Thursday, May 18, 2017

Victorian Stable to Sleek Boutique -- 1122 Madison Avenue

Russo Brothers moved into the renovated stable in 1914.  photo by Wurts Bros. from the collection of the Museum of the City of New York

In the second half of the 19th century Newport, Rhode Island, saw the rise of magnificent palaces, known as "cottages."   Most of the opulent residences served their affluent owners only during the glittering summer season.  In September and October those millionaires migrated back to New York City.

The King family, however, was different.  While Edward King and his wife, the former Mary Augusta Leroy, maintained a fine home in New York, they listed Newport, where Edward had been born, as their permanent address.  Their villa, designed by Richard Upjohn and completed in 1846, was the town's grandest at the time.  Edward was repeatedly listed as the largest payer of property taxes in Newport.
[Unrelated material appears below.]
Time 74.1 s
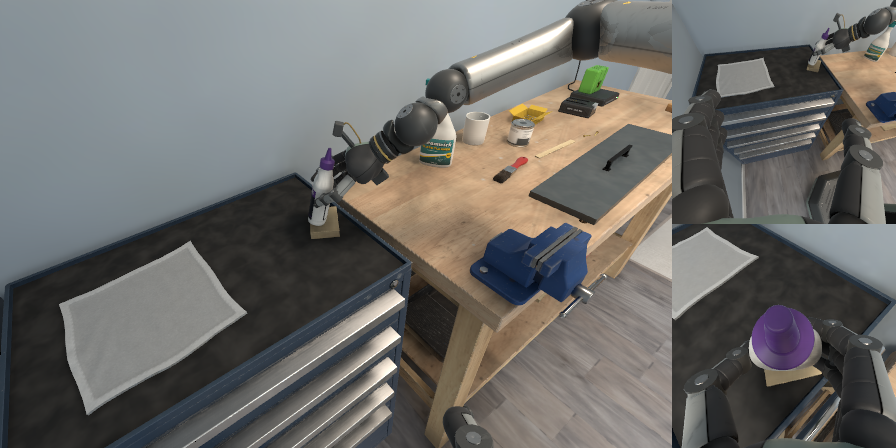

When Edward died in 1875, The New York Times noted "He was well known in all the leading business centres of the country.  He amassed a fortune in the tea and silk trade in China, and was one of the most active business men of the day...He owned considerable real estate in New-York."

King's estate was estimated at about $5 million--more than $110 million today.  Mary, somewhat surprisingly, continued wheeling and dealing in Manhattan real estate.  Among the properties she owned were Nos. 1116 through 1122 Madison Avenue between 83rd and 84th Streets.  No. 1122 Madison was among her less impressive properties, a 35-foot wide "private stable."

The last quarter of the century saw a drastic change in the neighborhood just a block east of Central Park.  Carriage houses, for the most part, were being constructed on the opposite side of Park Avenue, farther away from the new, upscale homes.  Mary had the old stables converted to a commercial building.  The second floor windows and loft opening were dressed up with bracketed cornices, and a decorative balustrade with urn-like finials perched above the roof line.

Mary diligently kept the little store building up to date.  In October 1898 she hired architect Edward Smith to remove the old extension in the rear and rebuild the back wall.  Then in 1901 she commissioned architects Bannister & Schell to design new show windows.  The $2,000 renovations resulted in up-to-date "arcade windows," the modern innovation that recessed the store entrance between deep, glass-fronted display spaces.  It was most likely at this time that the first floor was divided into two shops.

Austin Finegan moved his real estate business into half of the renovated structure.  He stayed here for several years.  On Election Day in 1902 the address was leased by the city as a polling space.

Mary A. King died in her Fifth Avenue mansion on May 3, 1905.  Her real estate holdings were distributed mostly between the two surviving of her seven children.   The Madison Avenue store went to Edith R. King, the widow of her son, Leroy.

Around 1910 Frederick W. Cohn was the first of a string of tenants involved in the electrical contracting business.  In 1911 he was appointed secretary of the new Consolidated Building Trades Employers' Association.

Cohn was followed by Russo Brothers, electricians, who signed a lease in May of 1914.  They renewed the contract in 1922.  One year earlier another tradition was begun when the Margolis Antiques Shop moved into the other half.

New-York Tribune, October 30, 1921 (copyright expired)
Ethel King sold No. 1122 Madison Avenue to the 27 East Eighty-Third Street Corp. in 1921.  The firm converted the second floor to "non-housekeeping apartments."  The Department of Buildings included a stark warning in its Certificate of Occupancy:

Cooking in more than Two of the apartments will render this building liable to immediate vacation by the Tenement House Department


The Margolis Shop remained here at least through 1928.  The tradition was continued by Frank Lustig Antiques in the 1960s, Frank Silberman's Art & Ends antiques shop in the 1970s, and Pascoe and Solomon, Inc., dealers in art pottery beginning around 1979.

In 1937 Russo Brothers had erected a large awning.  photo from the collection of the New York Public Library

The former stables-turned-store received a significant make-over before the first Halston Heritage store opened in 2013.   But the intimate proportions of the little hold-out may be gone before long.  Real estate listings tout that 11-stories of air rights are available.